En 2006, el cineasta Alberto Rodríguez, que acababa de estrenar el año antes con éxito la película 7 vírgenes, leyó el libro La fuga de los 45, escrito por el preso Juan Diego Redondo, y se quedó con la sensación de que, más importante incluso que aquella evasión espectacular de la cárcel Modelo de Barcelona, es el nivel de organización que la ha hecho posible. Había algo que no le cuadraba. Rodríguez se hizo con la lista de los 45 fugados, y el perfil del grupo no se parecía en nada a un engranaje perfecto.

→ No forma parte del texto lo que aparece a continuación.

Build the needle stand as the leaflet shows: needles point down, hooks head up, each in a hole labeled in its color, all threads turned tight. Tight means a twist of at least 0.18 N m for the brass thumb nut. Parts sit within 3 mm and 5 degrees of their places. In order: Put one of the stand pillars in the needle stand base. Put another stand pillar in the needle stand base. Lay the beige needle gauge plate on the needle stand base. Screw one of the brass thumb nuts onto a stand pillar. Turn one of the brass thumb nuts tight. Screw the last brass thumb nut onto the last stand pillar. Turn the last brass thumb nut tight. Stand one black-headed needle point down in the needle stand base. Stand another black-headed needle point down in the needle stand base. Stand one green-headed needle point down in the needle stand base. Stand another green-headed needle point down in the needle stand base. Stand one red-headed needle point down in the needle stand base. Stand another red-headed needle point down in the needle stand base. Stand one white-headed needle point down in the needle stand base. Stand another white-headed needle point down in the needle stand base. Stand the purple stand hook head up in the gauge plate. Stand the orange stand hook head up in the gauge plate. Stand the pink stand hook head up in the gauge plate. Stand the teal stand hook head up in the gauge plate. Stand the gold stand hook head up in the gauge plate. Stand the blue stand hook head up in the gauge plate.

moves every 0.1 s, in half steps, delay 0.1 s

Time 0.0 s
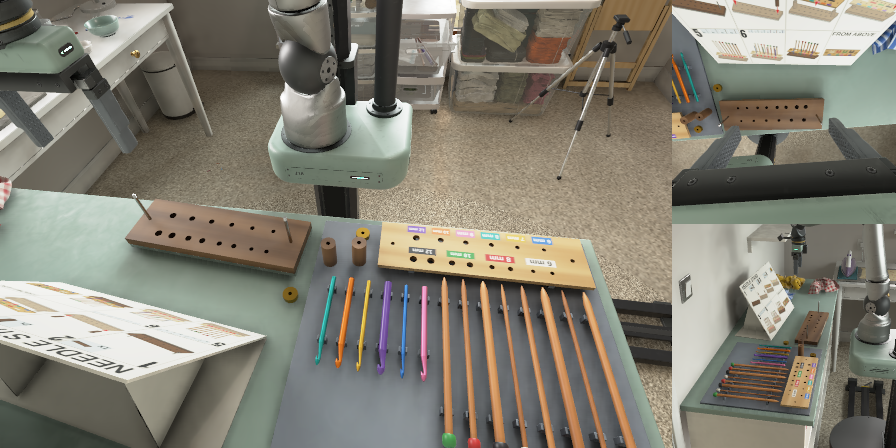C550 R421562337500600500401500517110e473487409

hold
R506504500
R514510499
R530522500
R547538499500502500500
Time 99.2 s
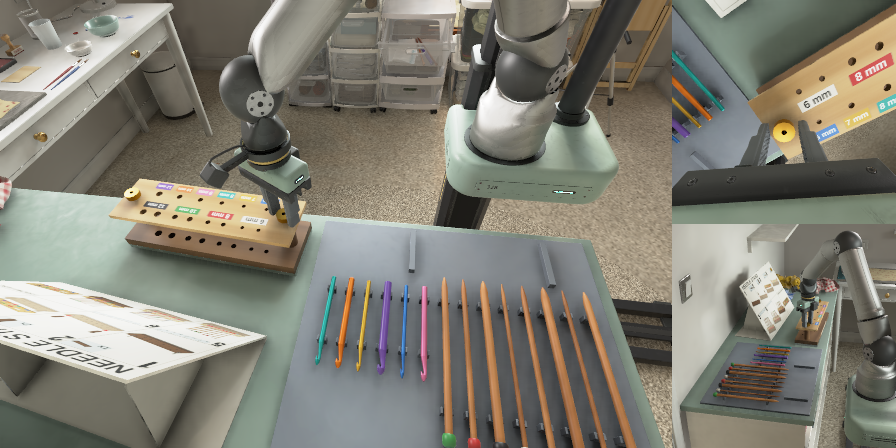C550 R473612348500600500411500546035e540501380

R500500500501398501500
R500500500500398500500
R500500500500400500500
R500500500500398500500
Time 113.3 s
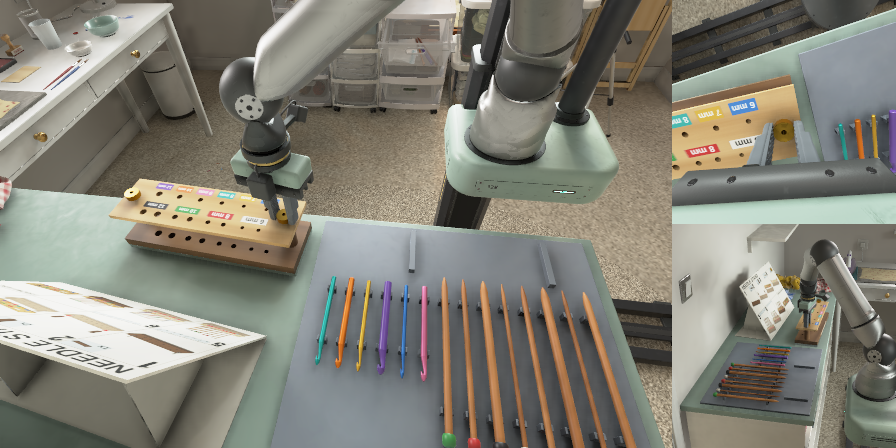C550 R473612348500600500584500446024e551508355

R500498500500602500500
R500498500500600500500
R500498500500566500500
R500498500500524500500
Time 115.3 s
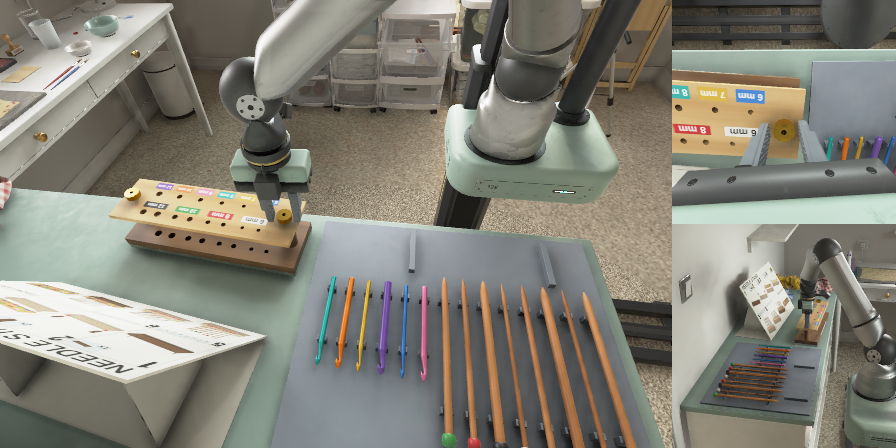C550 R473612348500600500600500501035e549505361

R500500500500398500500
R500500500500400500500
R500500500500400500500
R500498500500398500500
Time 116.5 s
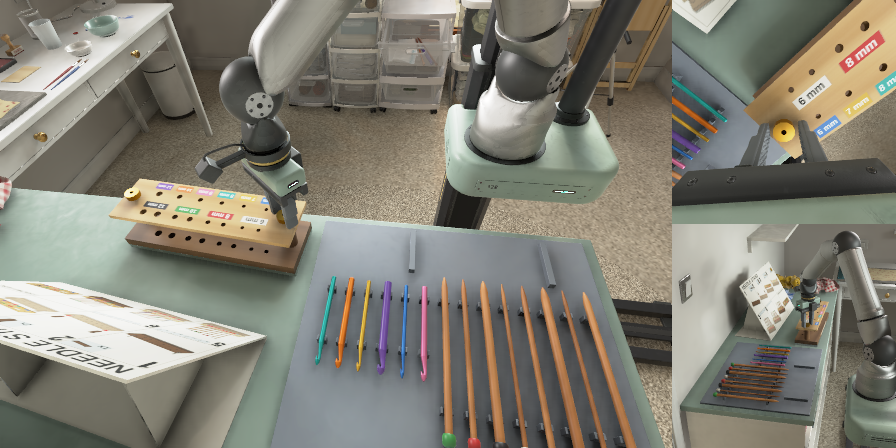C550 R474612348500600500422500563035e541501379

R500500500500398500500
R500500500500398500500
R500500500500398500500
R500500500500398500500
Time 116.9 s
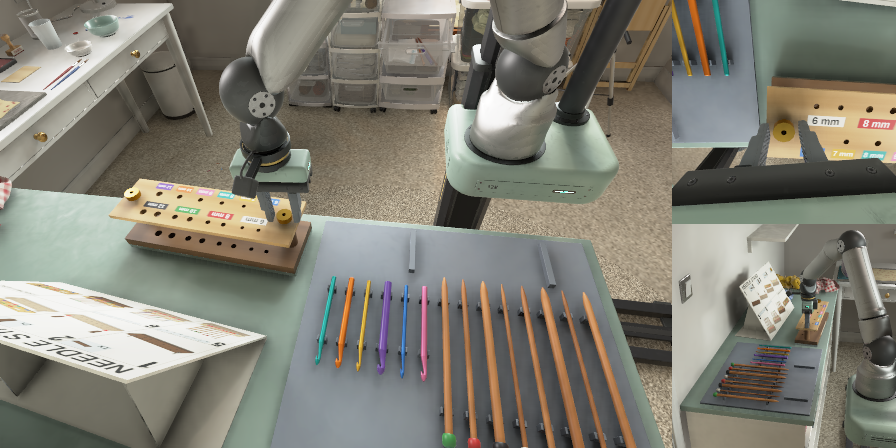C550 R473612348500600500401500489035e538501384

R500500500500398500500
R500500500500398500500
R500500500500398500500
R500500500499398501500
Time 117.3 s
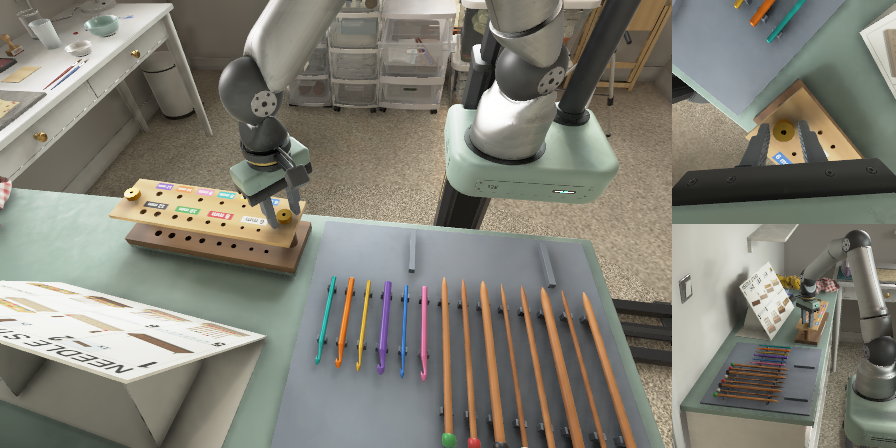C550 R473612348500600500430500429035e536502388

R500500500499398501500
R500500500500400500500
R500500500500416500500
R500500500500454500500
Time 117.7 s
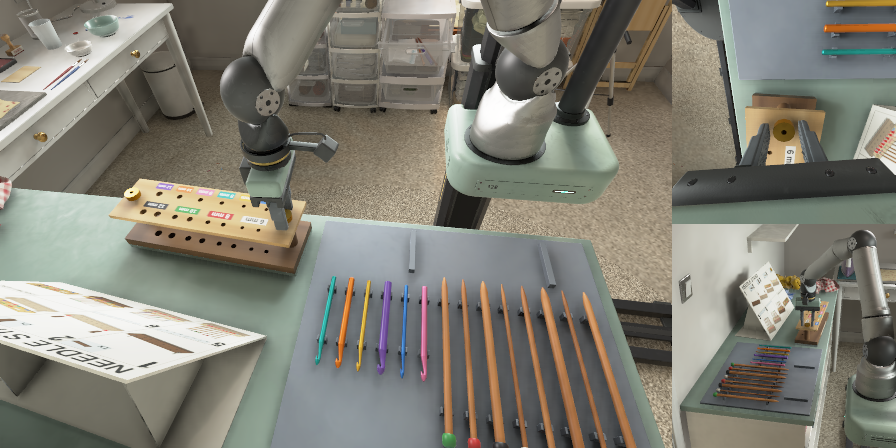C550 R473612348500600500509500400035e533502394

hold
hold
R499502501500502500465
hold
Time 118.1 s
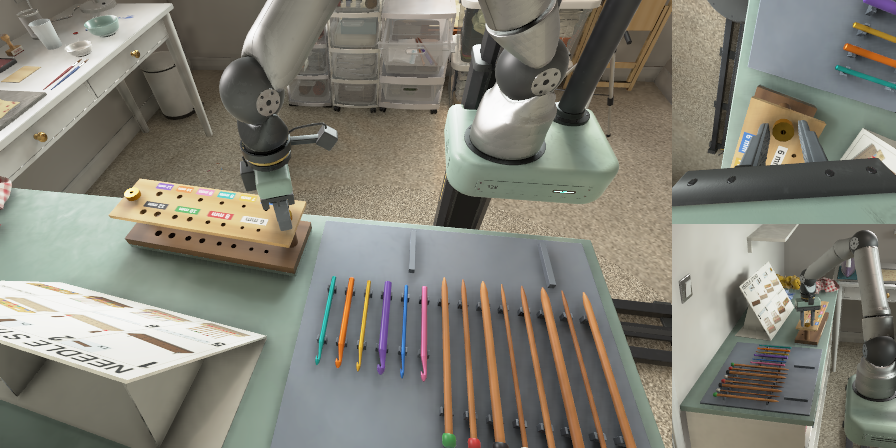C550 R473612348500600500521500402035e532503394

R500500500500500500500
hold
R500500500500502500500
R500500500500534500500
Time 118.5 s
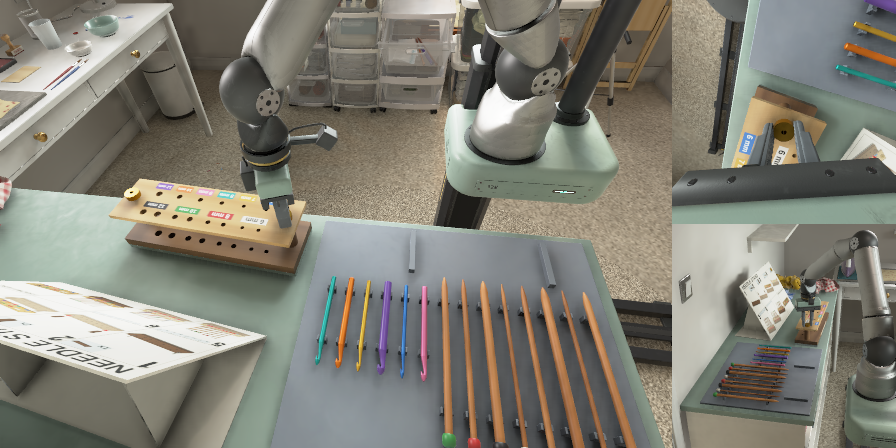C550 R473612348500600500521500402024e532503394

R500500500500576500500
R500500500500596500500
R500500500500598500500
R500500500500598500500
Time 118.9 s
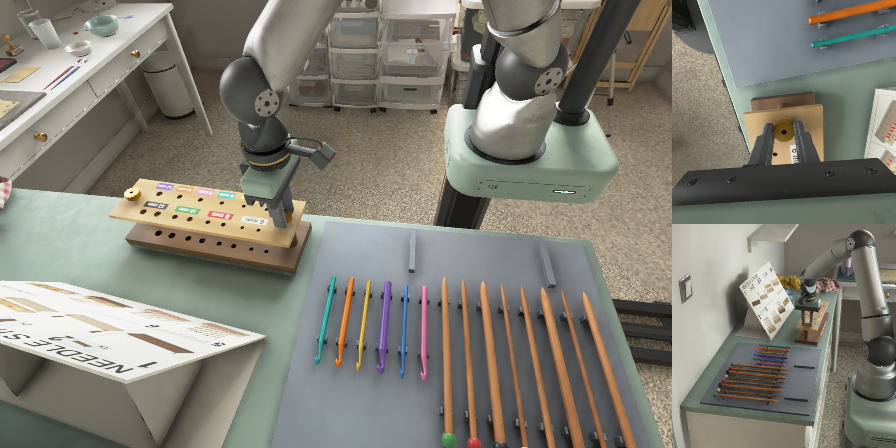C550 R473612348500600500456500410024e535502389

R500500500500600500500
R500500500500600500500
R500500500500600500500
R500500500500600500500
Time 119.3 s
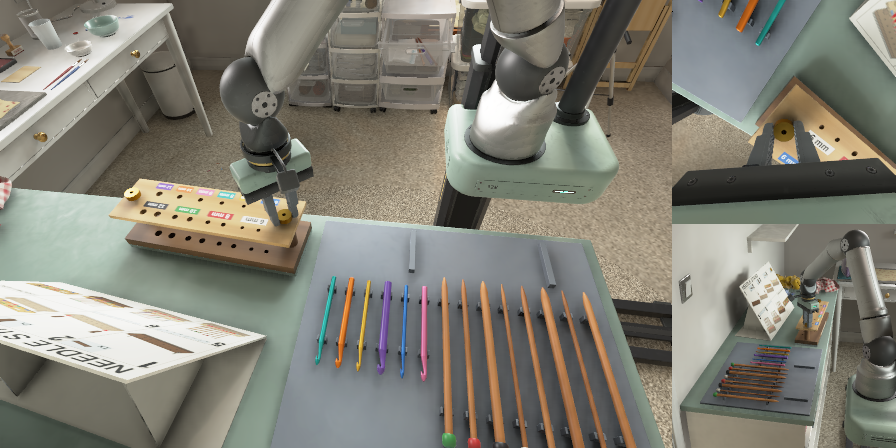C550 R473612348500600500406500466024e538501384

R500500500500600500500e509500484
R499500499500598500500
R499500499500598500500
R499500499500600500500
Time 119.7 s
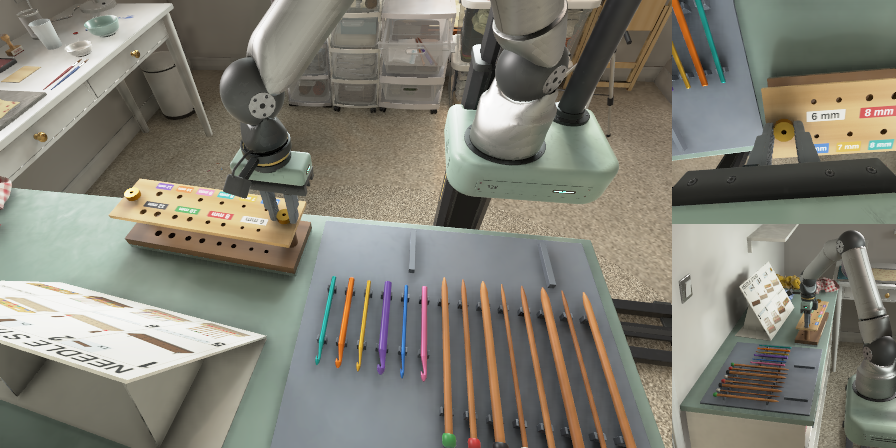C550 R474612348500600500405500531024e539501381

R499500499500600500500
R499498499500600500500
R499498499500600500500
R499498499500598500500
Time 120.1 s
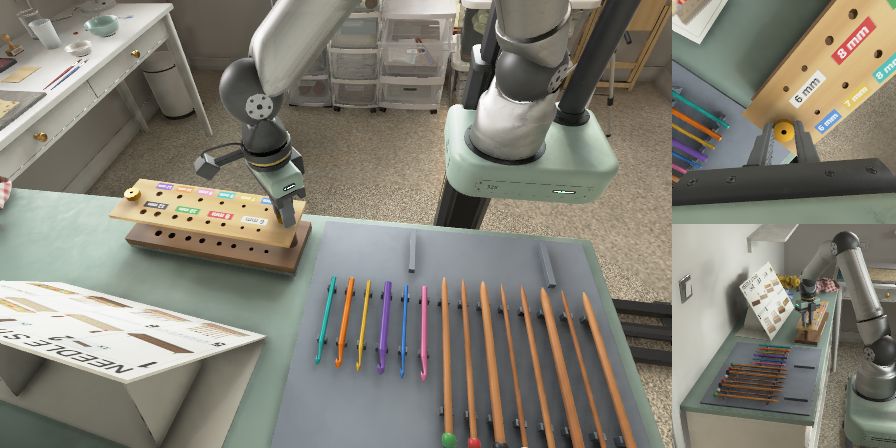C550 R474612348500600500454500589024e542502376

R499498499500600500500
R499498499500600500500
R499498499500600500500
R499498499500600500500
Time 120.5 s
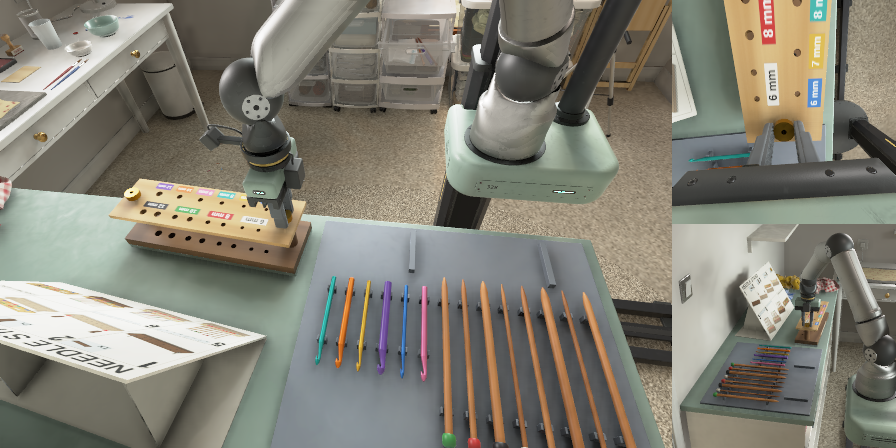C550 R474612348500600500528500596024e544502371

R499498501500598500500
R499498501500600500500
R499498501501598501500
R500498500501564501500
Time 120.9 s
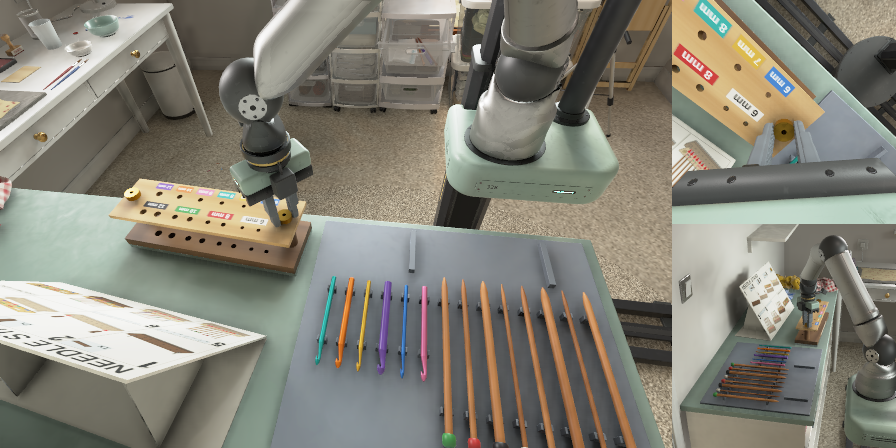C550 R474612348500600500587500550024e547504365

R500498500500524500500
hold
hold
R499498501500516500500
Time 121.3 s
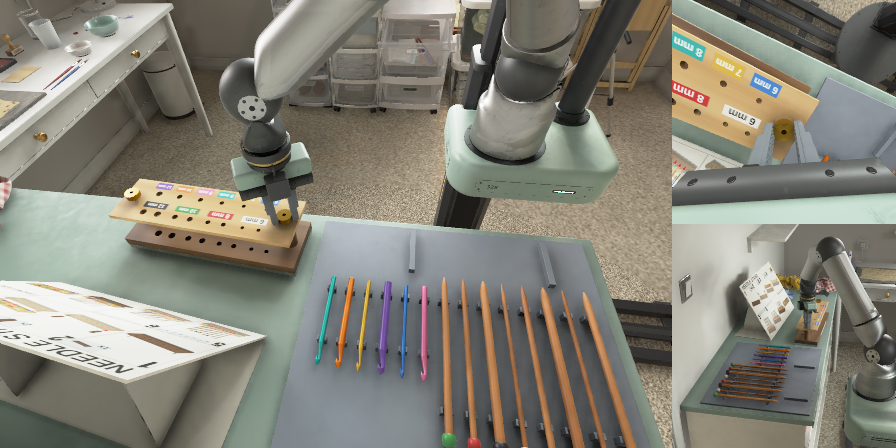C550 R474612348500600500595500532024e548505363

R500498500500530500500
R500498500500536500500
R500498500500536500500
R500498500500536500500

“Mira”, explica ahora el cineasta sentado en el salón de su casa de Sevilla, “empezamos a buscarlos uno a uno para ver si podíamos hablar con ellos. Fueron los años duros de los palos, de los atracos, de los quinquis. Eran muy jóvenes, la heroína acababa de empezar y cayeron casi todos”. Rodríguez emprendió entonces una búsqueda que le llevó a archivos, a hemerotecas, a un detective amigo que le echó una mano en la investigación; leyó infinidad de libros, vio documentales, hizo entrevistas… Hubo épocas en que aparcó aquella obsesión por la fuga y sus protagonistas —”la vida y otros proyectos se fueron cruzando”, dice a modo de explicación—, pero ahora, una década y media después, se dispone a estrenar en el Festival de Cine de San Sebastián la película Modelo 77, protagonizada por Miguel Herrán y Javier Gutiérrez.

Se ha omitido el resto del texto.